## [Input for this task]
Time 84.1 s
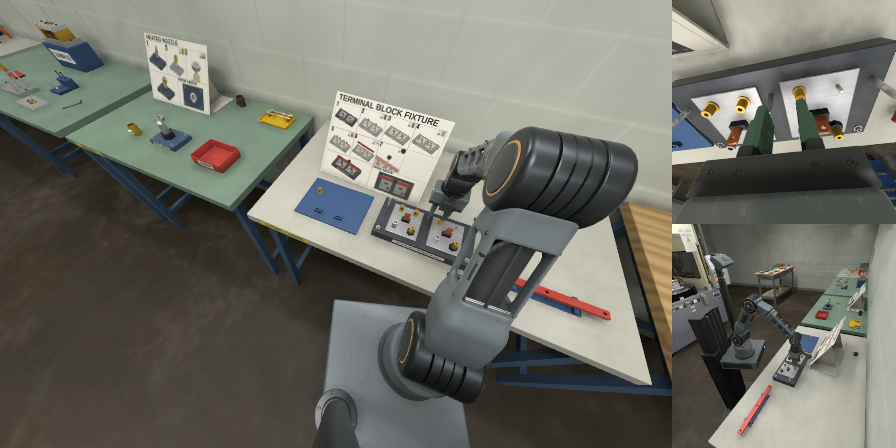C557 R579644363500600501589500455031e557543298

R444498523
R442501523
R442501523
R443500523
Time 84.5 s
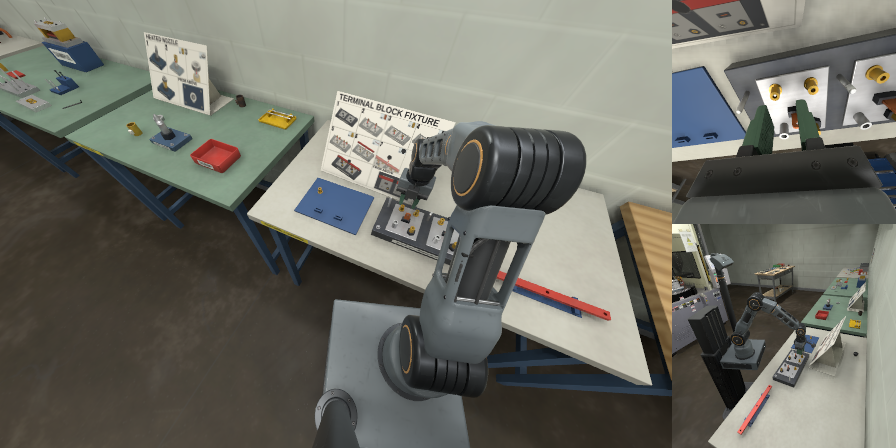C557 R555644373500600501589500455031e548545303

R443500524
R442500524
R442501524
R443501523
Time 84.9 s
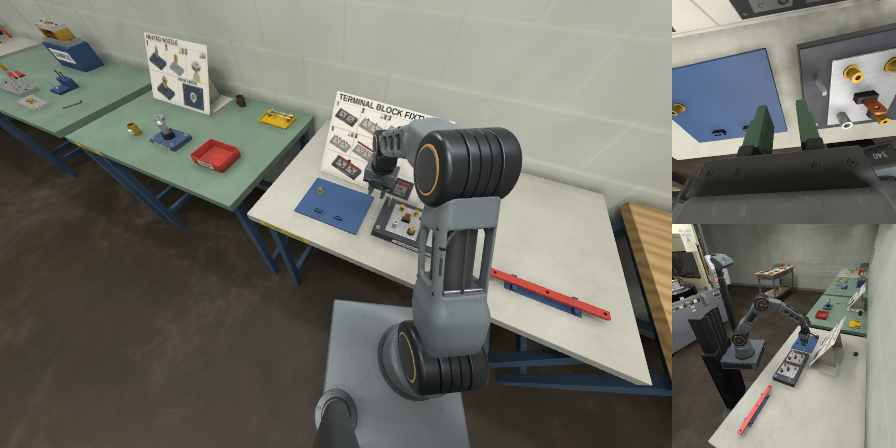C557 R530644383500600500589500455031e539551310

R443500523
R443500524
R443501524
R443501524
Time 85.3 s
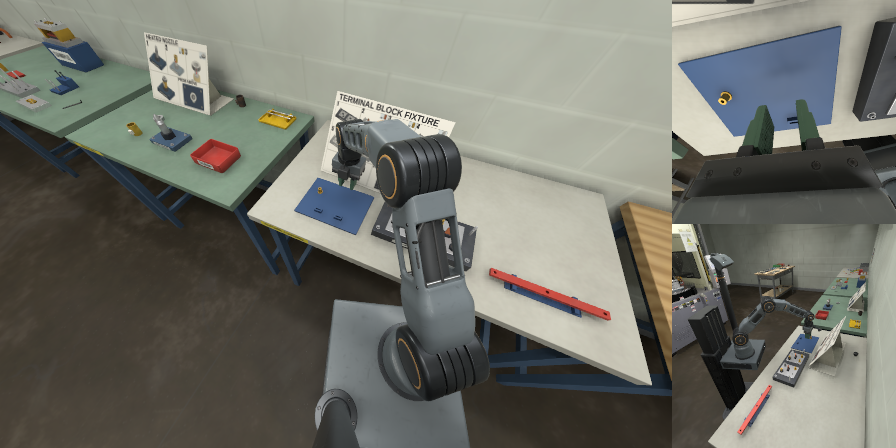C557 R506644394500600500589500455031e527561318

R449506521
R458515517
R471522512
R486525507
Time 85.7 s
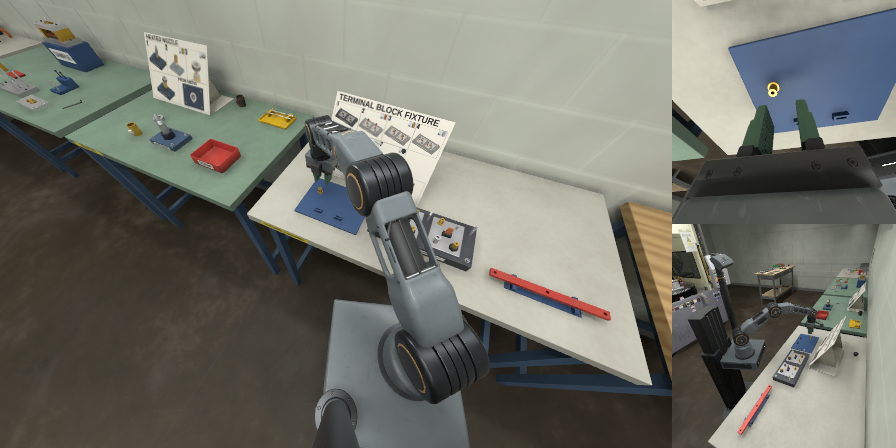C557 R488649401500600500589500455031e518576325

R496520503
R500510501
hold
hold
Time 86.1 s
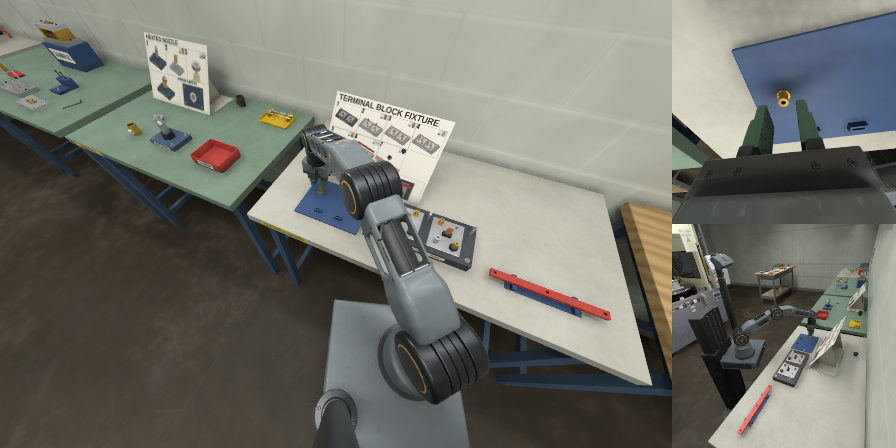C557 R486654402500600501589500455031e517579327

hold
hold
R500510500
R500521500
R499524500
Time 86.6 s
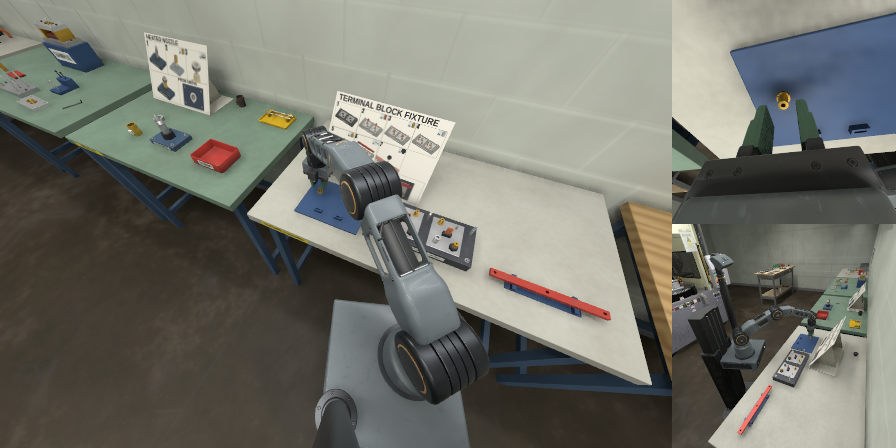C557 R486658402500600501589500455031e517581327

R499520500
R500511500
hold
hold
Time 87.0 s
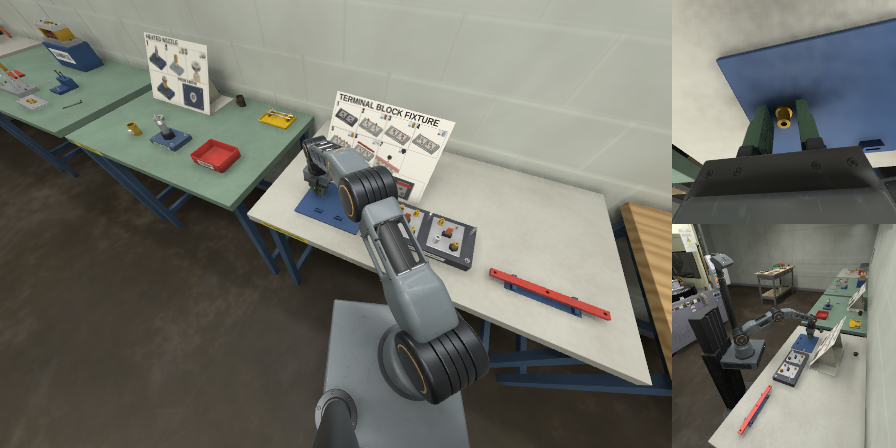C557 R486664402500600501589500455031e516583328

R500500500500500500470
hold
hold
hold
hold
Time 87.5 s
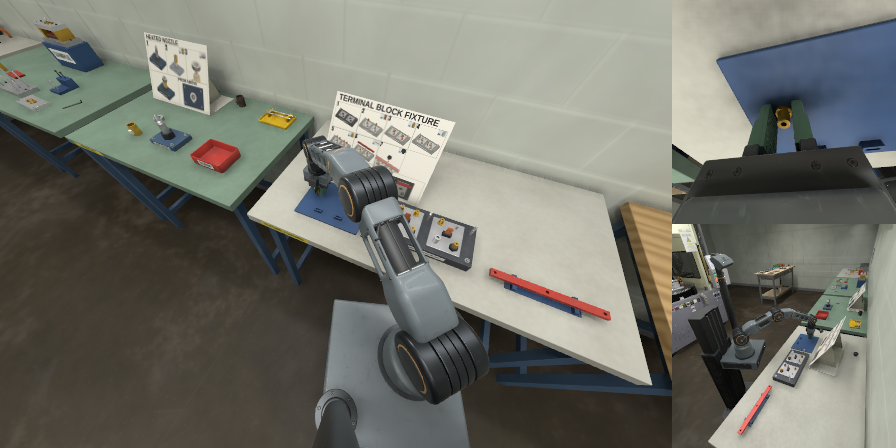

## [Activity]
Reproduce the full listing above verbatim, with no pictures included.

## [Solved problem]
Time 84.1 s
C557 R579644363500600501589500455031e557543298

R444498523
R442501523
R442501523
R443500523
Time 84.5 s
C557 R555644373500600501589500455031e548545303

R443500524
R442500524
R442501524
R443501523
Time 84.9 s
C557 R530644383500600500589500455031e539551310

R443500523
R443500524
R443501524
R443501524
Time 85.3 s
C557 R506644394500600500589500455031e527561318

R449506521
R458515517
R471522512
R486525507
Time 85.7 s
C557 R488649401500600500589500455031e518576325

R496520503
R500510501
hold
hold
Time 86.1 s
C557 R486654402500600501589500455031e517579327

hold
hold
R500510500
R500521500
R499524500
Time 86.6 s
C557 R486658402500600501589500455031e517581327

R499520500
R500511500
hold
hold
Time 87.0 s
C557 R486664402500600501589500455031e516583328

R500500500500500500470
hold
hold
hold
hold
Time 87.5 s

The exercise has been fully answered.